Paying the Rent Late Twice will be Cause of Eviction

tenant agreementA mere delay in paying the let for a second time, by a non-paying tenant who has been previously sued by the landlord, will be a just cause for an eviction procedure. This new scenario has been made possible thanks to a recent rulling by the Spanish Supreme Court of Justice.

As explained in my article on Eviction Procedure in Spain (http://www NULL.marbella-lawyers NULL.com/articles/showArticle/spain-tenant-not-paying-rent-spanish-property), one of the strategies a non-paying tenant could follow to stall the procedure after the landlord had filed a law suit against him requesting a formal eviction, was by paying late (“enervación”). This stalled the procedure and forced the landlord to continue with the tenancy agreement. Albeit the tenant could employ this tactic only once.

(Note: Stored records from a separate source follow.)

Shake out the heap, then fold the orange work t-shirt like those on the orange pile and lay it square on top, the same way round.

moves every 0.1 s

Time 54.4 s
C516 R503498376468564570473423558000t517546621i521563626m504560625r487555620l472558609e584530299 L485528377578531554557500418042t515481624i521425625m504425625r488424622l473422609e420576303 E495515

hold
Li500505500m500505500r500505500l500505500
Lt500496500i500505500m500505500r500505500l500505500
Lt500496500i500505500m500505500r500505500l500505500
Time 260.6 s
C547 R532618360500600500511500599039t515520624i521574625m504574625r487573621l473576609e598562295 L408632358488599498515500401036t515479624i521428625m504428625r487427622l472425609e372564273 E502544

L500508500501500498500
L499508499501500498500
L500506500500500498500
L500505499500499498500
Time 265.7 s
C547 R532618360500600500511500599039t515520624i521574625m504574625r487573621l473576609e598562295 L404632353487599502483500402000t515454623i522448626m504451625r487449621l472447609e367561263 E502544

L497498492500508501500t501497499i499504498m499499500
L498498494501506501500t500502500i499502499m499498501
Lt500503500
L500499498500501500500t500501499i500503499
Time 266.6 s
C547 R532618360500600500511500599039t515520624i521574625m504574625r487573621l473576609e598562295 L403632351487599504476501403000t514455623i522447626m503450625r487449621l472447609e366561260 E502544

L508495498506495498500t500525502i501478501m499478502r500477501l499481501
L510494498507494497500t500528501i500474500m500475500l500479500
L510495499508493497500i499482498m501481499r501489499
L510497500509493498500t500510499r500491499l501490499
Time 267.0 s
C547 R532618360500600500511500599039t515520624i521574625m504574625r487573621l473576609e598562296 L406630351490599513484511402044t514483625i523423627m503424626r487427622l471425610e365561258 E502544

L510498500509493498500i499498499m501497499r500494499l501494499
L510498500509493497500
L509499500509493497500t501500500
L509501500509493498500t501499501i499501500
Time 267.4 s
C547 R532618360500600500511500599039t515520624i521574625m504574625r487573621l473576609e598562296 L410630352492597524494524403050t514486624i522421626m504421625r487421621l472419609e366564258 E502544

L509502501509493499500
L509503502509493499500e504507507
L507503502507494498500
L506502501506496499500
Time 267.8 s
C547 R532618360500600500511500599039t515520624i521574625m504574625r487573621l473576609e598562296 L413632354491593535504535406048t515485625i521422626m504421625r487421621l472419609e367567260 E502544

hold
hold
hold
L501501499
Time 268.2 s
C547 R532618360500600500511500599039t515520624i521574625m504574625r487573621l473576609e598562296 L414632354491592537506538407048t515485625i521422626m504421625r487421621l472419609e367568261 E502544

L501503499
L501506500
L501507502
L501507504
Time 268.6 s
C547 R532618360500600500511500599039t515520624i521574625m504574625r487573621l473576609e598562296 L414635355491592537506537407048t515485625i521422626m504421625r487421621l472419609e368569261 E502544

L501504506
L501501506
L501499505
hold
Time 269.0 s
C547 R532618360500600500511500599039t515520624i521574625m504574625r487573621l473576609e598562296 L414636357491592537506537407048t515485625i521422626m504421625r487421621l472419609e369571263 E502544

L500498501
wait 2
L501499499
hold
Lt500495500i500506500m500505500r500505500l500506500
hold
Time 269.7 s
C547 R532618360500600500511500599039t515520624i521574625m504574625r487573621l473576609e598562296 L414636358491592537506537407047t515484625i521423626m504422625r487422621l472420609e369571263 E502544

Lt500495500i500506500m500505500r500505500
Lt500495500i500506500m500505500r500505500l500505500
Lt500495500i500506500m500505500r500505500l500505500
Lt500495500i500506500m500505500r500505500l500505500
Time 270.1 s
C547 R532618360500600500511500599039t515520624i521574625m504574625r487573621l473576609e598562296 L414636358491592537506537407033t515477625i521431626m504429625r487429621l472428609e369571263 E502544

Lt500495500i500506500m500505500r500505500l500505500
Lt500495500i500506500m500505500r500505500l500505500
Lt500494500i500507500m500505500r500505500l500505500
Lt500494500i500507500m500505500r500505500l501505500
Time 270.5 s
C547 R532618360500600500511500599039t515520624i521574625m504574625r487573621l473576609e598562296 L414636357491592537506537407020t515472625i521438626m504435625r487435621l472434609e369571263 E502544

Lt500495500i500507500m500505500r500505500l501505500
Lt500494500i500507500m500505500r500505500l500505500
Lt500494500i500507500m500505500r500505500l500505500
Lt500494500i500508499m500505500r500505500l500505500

The new change will mean that if the tenant should pay belatedly a second time (i.e. for two consecutive months), after the landlord has previously initiated an eviction procedure for the same reason, it will no longer mean the case can be dismissed or thrown out of court. It will mean the tenant breached the contract. Period. Spain’s Supreme Court has now unified the different approaches and regards that the tenant has breached the Tenancy agreement, provided the contract stipulates a deadline in which the payments have to be met every month.

This puts an end to non-paying tenants which continuously abused the legal system on deciding when they felt fit to pay their landlords in lieu of when they were meant to. This change has been brought about by one of the latest ruling of Spain’s Supreme Court. This is the second ruling on the same issue with a similar outcome which will now set jurisprudence in our legal system. The prior ruling (http://www NULL.elmundo NULL.es/elmundo/2009/06/01/espana/1243864463 NULL.html) is also from this year.

Both of these rulings aim to address the increasing problem landlords are faced with in Spain on letting their properties to professional defaulting tenants. Additionally, the dire financial circumstances have forced what used to be trustworthy tenants into defaulting their lets and abusing our system too. These rulings will now add new legal tools to defend landlords, as in Spain, the laws have been traditionally biased towards tenants for historical reasons which need to be adapted to social reality without delay.